Experiments: During the fMRI session, participants performed three tasks (Figure 1), which targeted the detection of corpus callosal WM activity during information processing and involved lateralized stimulus presentation to elicit inter-hemispheric transfer across the corpus callosum.1-3 The tasks used a block design and were performed in a counter-balanced order by the participants (Figure 1).
Data analysis: Standard pre-processing including motion correction, high-pass filtering (100Hz), spatial smoothing (5mm) used FMRIB Software Library 5.0.9.4 Whole brain activation was examined using a general linear model fitted with a double-gamma hemodynamic response function to predict brain activities in response to the task onset and duration. Individual functional data were registered to structural images and MNI152 space using FLIRT and FNIRT5 for the group mean and the between-group contrast maps. Activation threshold was set at Z>2.3 (p=0.05, cluster corrected).
Results
Widespread whole brain fMRI activations were observed in both the NC and AD groups (Figure 2). The activation topography and extent differed across tasks (p<0.05; Figure 2).

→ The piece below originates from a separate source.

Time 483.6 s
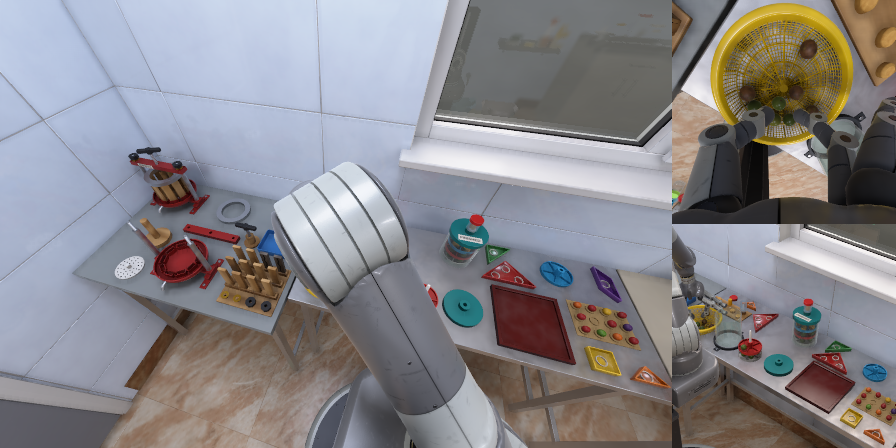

Activations in the corpus callosum were seen in the majority of NC (90%) and AD (87%) individuals (Table 2, Figure 3). WM activation clusters differed by task: while all tasks tended to involve the corpus callosum body, the first two tasks also frequently activated the splenium of corpus callosum.
AD patients showed decreased activation across both the genu and the body of the corpus callosum (30% vs. 72%, p<0.01), especially under Task 2, No participant with AD showed activation in the genu of corpus callosum with any task.
Discussion
The results suggested: 1) the whole brain GM fMRI activation was quite consistent with previous reports, as was the difference between AD and normal aging in the GM;6-8 2) Corpus callosum activation was commonly found in both AD and NC individuals (87%), as previously suggested for healthy younger adults; 1-2,9-12 and 3) there were less WM clusters in AD relative to NC, particularly in the genus of the corpus callosum. The study provided the initial results demonstrating functional WM impairment in AD using fMRI.

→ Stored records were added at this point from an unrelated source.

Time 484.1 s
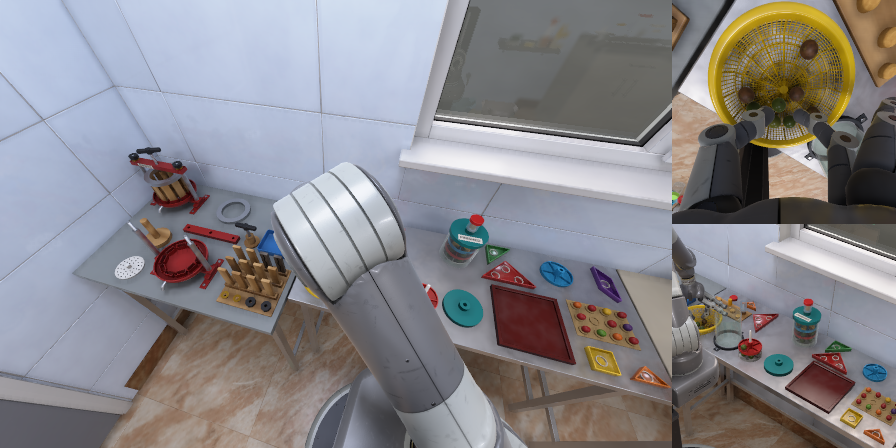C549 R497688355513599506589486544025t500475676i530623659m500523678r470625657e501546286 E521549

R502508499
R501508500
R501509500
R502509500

Deterioration of WM integrity, in addition to GM atrophy, has been widely reported for people with AD or those at high risk, associated with chronic ischemia and amyloid accumulation and characterized by multiple neuropathological changes.13-15 Many of these changes can alter the task related oxygen energy demands, on which BOLD fMRI signal is based and thus detectable using fMRI.16 Our findings support the hypothesis and suggest that further AD fMRI studies should take WM activation into account.

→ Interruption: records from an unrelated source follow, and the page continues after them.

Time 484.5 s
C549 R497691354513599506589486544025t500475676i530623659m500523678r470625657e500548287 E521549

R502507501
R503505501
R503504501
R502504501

It is worth noting that fMRI has traditionally excluded the WM, as lower perfusion and scarcity of synapses have caused researchers to discount the possibility of detecting a BOLD response in the WM.16-18 With increases in both signal-to-noise and contrast-to-noise ratio in fMRI, WM activation has been increasingly noted, 2,9-12 although these investigations have been restricted to healthy younger people. The current study contributes to the growing WM fMRI research by demonstrating multiple tasks eliciting interhemispheric transfer across corpus callosum in WM fMRI in aging and AD conditions.
Conclusion
Our data provide the first report of WM fMRI in older adults and the initial demonstration of functional impairment of WM integrity in individuals with AD, implying a new avenue to understanding WM changes in AD-dementia. Ongoing studies by our group are testing these preliminary findings at the group level and examining data within several key WM ROIs in a larger sample size.